FDA Blunder Results in Marketing Denial Orders for Smok Vapes

In the event you thought science was driving federal policy on vaping products, the FDA has taken a significant step towards prohibiting open-system vaping hardware that is sold without e-liquid. Most open devices are sold to adult vapers and they make up the backbone of the independent vape shop industry.   

 

Open-system products, which are refillable and can be used with e-liquids from various manufacturers, including those without nicotine or containing non-nicotine ingredients like CBD, are affected by this move.  

 

Marketing denial orders (MDOs) have been issued for six vaping devices sold under the SMOK brand, along with 14 pods and replacement coils associated with these devices.   

 

Smok Products Denied by FDA 

 

  • SMOK OSUB ONE  
  • SMOK Nfix  
  • SMOK POZZ  
  • SMOK RPM 40  
  • SMOK SCAR-P3  
  • SMOK Nord 2  

 

Once a product receives an MDO, it is prohibited from sale or distribution in the U.S., and manufacturers face FDA enforcement actions if the order is violated.  

 

 

Smok in the Crosshairs? 

 

Shenzhen IVPS Technology Co., Ltd., based in Shenzhen, China, received the MDOs. IVPS owns the SMOK brand, a well-known name in the Chinese vaping industry.  

 

The FDA, citing the 2016 Deeming Rule, considers most vaping hardware as "components and parts of a tobacco product." This means manufacturers must justify the existence of their products to the FDA, even if they don't contain nicotine or e-liquid.  

 

The recent decision by the FDA signals a shift towards regulating products popular in vape shops and online markets, catering to consumers of open-system hardware and bottled e-liquids.  

 

The FDA's rationale for the action includes concerns about the use of these products with "unauthorized" e-liquids and the prevalence of youth using the denied SMOK products.  

 

FDA Fumbles Analysis 

 

The FDA claims that SMOK is a popular brand among youth e-cigarette users, citing statistics from the National Youth Tobacco Survey.

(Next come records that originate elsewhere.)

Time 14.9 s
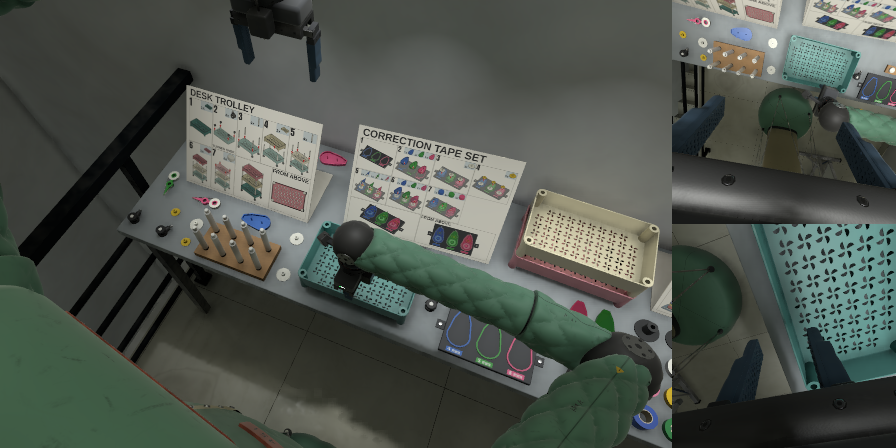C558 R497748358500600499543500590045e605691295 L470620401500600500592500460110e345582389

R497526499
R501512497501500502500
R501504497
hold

However, the FDA misquoted the survey results, stating that 11.3% of all students reported past 30-day use of SMOK products.  

 

The 2023 National Youth Tobacco Survey (NYTS) results showed a total of 7.7 percent of middle and high school students used an e-cigarette in the past 30 days.  

 

The proportion of ALL US middle and high school students that used a SMOK product was therefore 11.3 percent of 7.7 percent.  Only 0.87 percent of surveyed students named SMOK. That is less than one in a hundred. This is an absurdly low threshold that no age-limited adult product could possibly hope to meet. In a survey of 540,000, the number is about 4700 nationally.  

 

Less than 1 percent an Epidemic? 

 

How negligible is 0.87 percent? Normally, this is where every other high-risk teen behavior can be compared to the plunging levels of underage vaping use. And those observations still ring true.  

 

In this case we are talking about possession of a specific brand of device, a potential nicotine delivery system, and not the act of vaping. So why not compare how many youth are carrying a vaping device, in this case smoke, to a firearm.    

 

Indiana University-Purdue University study found between 2006 and 2016, high school age juveniles (ages 12 to 17) were arrested for illegally carrying firearms at a rate of 47 per 1000. 25.4 per 1000 were arrested for gun-related crime.   

 

This breaks down to 4.7 and 2.5 percent respectively. An Office of Juvenile Justice and Prevention study 11,000 juveniles were arrested for firearm possession in 2020 and tried as adults. This would not include those who were charged as juveniles.  

 

This is not an argument for or against gun control. Just the observation that adults are being stripped of access to open vape products because less than 1 percent of youth survey participants listed a specific brand.   

 

The American Vapor Manufacturers Association (AVM) has formally requested a correction or recall of the FDA's press release. As of the time of this article, the online press release had not been corrected.